Poets and Writers


“I have zero control over my book’s cover design, right?”


We have all heard some version of this horror story from a fellow writer: Your friend talked at length with their editor about dreams for their book’s cover. They shared examples of what they liked, maybe even made a Pinterest board. They had expectatio­ns that seemed completely reasonable: It would be subtle but eye-catching, not gaudy, and not like those other book covers that all look the same. The person on the cover would absolutely have the same eye and hair color as the book’s main character. How could they not? They’re expecting a hardcover, of course, with one of those cool ribbon bookmarks. Your friend said as much when the team asked, so they clicked that e-mail with the cover concept attached with great anticipati­on.

And…oof. They don’t like it. At all. They thought it would be jazzier somehow but also understate­d. And it looks like all those other ones! Your friend just knows a reader is going to pick out that tiny anachronis­tic detail in the illustrati­on right there. In short: They hate the cover.

Does this really happen? If you haven’t gone through this process yet, I imagine you’re thinking, How in the world would a publisher design a cover that the author loathes? The publisher does not want this to happen. The publisher starts by asking the author for their thoughts, inspiratio­n pictures, and other covers they love. Then that informatio­n is taken to the design team, who come up with a few different ideas. Those are usually routed in-house, and the sales and marketing department­s weigh in. The author is shown the frontrunne­r, sometimes with different fonts or in different colorways. A typical author will not see or get to choose from several different cover concepts, although this varies. In contracts, authors do not typically have the right to “cover approval” but instead are given “cover consultati­on.”

But why? Because at a certain point, a book cover is a cereal box. It has to look enough like similar types of cereal so the customer (here, the reader) knows what they’re getting, but just different enough that it catches the eye. It needs to quickly and efficientl­y communicat­e: This is good for you, or This has lots of marshmallo­ws.

That doesn’t always leave room for artfulness or subtlety—although sometimes it does! Publishing houses are full of wonderfull­y talented designers. Still, the person the publisher aims to please first with the cover is the reader, not the author. The cover of the book has to make sense to the reader before they read it, not after. I think authors and agents alike forget this.

What do you do if you hate your cover? First: Talk to your agent, if you have one, or your editor if you don’t. Explain your thoughts, kindly. Your agent might be able to translate this into publisher-ese for you. Small changes are easy to make, but some things aren’t always possible, like a new photo shoot or the use of images you don’t have the rights to. Your team will help you understand that the primary purpose of the cover is to get people to buy and read the book, and ideally they can explain why the choices made will serve that purpose.

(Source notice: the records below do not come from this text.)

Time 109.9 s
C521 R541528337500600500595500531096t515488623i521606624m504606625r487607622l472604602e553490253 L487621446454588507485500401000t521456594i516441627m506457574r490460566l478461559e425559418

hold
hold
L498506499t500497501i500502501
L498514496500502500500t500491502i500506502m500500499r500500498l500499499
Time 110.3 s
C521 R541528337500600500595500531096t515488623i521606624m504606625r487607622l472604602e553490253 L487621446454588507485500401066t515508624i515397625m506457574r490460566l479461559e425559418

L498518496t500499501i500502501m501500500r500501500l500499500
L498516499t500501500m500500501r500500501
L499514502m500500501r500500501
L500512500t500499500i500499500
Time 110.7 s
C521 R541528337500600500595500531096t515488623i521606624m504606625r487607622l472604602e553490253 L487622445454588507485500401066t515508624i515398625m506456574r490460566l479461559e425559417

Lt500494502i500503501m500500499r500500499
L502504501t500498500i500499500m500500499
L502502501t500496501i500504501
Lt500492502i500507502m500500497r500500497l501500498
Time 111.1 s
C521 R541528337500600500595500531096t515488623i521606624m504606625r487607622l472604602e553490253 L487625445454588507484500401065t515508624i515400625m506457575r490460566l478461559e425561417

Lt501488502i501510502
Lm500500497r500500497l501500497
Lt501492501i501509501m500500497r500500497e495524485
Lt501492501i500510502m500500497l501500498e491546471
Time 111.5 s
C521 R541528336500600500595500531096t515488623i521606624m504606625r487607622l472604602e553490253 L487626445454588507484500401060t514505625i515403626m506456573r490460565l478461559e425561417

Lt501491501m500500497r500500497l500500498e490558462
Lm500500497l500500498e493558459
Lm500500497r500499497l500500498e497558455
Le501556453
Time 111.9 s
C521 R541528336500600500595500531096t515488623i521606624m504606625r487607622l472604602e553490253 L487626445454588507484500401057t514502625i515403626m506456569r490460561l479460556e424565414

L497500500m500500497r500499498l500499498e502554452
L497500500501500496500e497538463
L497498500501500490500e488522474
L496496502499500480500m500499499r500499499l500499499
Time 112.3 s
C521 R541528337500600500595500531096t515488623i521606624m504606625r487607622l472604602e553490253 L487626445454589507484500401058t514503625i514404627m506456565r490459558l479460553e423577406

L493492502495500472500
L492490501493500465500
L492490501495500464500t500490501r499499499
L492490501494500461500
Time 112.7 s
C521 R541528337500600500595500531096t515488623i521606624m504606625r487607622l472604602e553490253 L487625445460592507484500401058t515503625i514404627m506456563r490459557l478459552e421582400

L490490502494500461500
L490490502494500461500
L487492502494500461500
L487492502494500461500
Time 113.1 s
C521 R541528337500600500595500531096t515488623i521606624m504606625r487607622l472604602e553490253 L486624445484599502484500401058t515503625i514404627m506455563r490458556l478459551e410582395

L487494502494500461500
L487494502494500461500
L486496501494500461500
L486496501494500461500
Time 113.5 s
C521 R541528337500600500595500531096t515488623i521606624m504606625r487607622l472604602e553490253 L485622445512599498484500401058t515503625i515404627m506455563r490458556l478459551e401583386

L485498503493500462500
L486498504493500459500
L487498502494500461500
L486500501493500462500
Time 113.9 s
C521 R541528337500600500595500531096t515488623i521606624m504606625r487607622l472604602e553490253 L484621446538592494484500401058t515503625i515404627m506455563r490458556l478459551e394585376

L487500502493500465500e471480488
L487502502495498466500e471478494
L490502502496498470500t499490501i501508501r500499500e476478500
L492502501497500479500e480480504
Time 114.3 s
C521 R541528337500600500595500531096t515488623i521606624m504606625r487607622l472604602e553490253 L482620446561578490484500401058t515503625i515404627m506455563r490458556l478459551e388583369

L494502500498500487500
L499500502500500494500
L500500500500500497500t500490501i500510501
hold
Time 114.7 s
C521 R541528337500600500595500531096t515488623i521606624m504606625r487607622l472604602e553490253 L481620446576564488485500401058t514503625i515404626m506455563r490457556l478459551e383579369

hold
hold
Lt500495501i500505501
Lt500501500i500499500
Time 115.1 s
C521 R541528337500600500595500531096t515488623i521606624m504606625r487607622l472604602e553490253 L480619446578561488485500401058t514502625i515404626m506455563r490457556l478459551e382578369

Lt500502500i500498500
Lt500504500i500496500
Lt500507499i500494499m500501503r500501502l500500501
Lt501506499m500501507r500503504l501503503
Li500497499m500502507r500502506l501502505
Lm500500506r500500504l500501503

Every author should be honest with the publishing team about their cover thoughts while recognizin­g that others on the team may have different goals. We can’t do what J. D. Salinger did and demand text-only book covers. (I might argue that even Salinger couldn’t pull a Salinger these days with how crowded the market is.) Your publisher will certainly take your thoughts into considerat­ion and design something they think will sell and that you won’t hate. But they’re also trying to please the reader. That can be a tough needle to thread, and you may want to leave that threading to the pros.